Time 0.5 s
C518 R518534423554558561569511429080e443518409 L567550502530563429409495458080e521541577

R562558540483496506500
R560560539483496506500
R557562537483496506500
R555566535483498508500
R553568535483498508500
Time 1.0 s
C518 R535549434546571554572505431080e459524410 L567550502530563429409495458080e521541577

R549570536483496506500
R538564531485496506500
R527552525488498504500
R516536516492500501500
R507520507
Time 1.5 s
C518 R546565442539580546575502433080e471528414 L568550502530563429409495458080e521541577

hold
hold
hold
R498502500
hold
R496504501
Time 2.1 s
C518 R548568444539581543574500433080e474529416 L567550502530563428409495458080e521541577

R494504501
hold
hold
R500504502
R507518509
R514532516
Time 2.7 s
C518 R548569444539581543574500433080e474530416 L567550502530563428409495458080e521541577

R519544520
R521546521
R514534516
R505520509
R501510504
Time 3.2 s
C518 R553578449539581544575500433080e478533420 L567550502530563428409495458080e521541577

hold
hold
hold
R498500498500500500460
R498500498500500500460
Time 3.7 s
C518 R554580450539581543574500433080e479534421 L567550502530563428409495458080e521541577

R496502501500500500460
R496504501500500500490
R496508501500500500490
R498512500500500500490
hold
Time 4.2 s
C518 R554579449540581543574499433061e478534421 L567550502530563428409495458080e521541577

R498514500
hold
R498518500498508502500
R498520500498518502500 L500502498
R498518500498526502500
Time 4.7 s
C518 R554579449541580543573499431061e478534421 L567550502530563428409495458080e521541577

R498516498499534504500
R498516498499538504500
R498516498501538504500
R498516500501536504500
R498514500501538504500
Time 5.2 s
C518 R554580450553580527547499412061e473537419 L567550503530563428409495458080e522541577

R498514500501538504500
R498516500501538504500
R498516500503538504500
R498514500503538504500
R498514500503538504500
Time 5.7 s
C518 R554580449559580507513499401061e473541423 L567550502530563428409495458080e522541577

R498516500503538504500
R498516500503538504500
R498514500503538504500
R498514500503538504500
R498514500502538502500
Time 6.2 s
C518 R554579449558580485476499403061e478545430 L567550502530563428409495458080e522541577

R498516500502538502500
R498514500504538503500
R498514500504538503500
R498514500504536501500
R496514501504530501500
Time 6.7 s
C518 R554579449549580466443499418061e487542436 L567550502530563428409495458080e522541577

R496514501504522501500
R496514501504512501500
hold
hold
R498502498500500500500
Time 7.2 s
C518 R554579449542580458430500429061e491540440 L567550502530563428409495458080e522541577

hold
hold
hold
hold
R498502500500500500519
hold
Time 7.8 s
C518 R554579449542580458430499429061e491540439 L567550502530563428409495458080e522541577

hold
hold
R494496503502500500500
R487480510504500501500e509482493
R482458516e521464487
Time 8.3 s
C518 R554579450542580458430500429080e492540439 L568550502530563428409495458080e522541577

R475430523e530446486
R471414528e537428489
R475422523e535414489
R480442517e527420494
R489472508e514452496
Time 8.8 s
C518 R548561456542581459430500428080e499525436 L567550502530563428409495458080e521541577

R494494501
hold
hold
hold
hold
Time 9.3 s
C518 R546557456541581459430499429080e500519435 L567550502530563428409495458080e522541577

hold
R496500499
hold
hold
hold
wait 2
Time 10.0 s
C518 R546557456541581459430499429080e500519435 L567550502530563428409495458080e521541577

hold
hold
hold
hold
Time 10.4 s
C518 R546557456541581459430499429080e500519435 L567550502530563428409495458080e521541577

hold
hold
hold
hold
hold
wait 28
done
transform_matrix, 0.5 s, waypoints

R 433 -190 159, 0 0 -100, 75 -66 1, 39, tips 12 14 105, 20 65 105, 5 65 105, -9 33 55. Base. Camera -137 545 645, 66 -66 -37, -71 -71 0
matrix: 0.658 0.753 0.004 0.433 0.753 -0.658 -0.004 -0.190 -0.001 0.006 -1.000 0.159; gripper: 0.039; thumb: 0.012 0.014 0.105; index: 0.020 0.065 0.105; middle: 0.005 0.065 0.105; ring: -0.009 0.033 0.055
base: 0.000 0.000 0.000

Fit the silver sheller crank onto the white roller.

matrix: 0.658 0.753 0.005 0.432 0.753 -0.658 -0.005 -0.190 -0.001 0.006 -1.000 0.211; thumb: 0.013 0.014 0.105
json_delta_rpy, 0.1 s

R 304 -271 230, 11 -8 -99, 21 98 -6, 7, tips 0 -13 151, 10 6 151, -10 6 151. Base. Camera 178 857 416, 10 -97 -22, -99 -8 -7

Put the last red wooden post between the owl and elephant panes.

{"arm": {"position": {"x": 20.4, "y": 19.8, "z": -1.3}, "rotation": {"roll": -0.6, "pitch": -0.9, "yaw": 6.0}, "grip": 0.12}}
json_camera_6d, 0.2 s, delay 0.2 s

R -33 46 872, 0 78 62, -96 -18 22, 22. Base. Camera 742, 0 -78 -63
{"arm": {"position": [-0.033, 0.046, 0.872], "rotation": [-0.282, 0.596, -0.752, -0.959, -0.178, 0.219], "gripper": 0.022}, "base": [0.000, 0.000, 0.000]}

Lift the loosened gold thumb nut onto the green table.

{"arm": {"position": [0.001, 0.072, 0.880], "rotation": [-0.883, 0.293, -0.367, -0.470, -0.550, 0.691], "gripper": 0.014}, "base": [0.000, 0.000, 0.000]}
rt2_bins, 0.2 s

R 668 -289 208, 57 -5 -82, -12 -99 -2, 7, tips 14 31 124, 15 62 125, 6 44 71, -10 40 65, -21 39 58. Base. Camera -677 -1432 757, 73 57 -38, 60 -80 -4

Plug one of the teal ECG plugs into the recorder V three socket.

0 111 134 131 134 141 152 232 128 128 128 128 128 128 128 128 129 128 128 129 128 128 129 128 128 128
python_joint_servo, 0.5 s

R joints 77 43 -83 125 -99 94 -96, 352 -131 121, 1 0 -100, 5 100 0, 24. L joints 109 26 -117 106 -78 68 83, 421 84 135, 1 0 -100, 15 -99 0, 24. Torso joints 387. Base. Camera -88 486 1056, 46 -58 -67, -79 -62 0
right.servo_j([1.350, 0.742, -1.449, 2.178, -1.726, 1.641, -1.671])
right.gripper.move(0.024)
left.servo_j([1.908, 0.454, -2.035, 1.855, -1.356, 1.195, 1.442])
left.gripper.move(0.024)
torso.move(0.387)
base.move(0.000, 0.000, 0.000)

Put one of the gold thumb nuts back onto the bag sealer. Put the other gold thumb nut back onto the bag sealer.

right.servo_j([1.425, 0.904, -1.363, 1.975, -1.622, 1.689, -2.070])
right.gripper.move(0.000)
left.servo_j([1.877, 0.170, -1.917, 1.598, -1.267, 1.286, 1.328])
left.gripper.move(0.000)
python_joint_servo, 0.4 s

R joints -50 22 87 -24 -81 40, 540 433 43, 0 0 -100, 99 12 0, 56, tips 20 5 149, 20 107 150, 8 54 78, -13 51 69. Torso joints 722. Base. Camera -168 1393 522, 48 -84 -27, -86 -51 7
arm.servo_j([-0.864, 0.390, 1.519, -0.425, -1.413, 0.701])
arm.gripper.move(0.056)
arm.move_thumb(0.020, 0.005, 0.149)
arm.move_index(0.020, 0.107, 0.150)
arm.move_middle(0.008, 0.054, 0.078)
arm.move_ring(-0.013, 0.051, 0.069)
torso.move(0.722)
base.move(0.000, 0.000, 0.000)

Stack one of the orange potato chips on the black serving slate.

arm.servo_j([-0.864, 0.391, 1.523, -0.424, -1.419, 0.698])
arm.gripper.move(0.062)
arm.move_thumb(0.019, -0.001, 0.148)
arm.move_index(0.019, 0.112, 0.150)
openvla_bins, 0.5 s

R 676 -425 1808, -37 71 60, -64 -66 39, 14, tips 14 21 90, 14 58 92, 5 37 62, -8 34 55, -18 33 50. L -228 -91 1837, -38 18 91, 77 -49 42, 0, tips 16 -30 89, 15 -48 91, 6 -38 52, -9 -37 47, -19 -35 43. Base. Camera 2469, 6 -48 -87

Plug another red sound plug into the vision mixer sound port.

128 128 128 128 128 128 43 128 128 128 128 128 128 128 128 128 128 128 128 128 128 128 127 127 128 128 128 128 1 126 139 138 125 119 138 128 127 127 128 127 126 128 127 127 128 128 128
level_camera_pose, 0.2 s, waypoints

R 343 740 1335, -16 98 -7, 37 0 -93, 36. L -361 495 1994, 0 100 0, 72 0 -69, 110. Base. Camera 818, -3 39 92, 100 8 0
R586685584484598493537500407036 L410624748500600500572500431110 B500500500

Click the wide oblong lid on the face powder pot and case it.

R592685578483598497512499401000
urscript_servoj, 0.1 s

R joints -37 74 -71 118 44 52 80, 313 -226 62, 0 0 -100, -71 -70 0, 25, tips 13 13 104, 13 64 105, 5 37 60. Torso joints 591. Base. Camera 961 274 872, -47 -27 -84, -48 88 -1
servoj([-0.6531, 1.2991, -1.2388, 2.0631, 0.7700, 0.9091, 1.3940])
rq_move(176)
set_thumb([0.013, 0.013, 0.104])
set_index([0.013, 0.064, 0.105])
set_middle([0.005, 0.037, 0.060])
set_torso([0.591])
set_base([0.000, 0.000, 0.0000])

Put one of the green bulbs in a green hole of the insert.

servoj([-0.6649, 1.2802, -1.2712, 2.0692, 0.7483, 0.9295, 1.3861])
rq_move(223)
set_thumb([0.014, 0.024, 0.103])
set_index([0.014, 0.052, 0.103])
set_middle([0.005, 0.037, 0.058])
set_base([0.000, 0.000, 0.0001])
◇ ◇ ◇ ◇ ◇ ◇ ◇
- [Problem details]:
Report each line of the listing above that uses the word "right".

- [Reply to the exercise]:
right.servo_j([1.350, 0.742, -1.449, 2.178, -1.726, 1.641, -1.671])
right.gripper.move(0.024)
right.servo_j([1.425, 0.904, -1.363, 1.975, -1.622, 1.689, -2.070])
right.gripper.move(0.000)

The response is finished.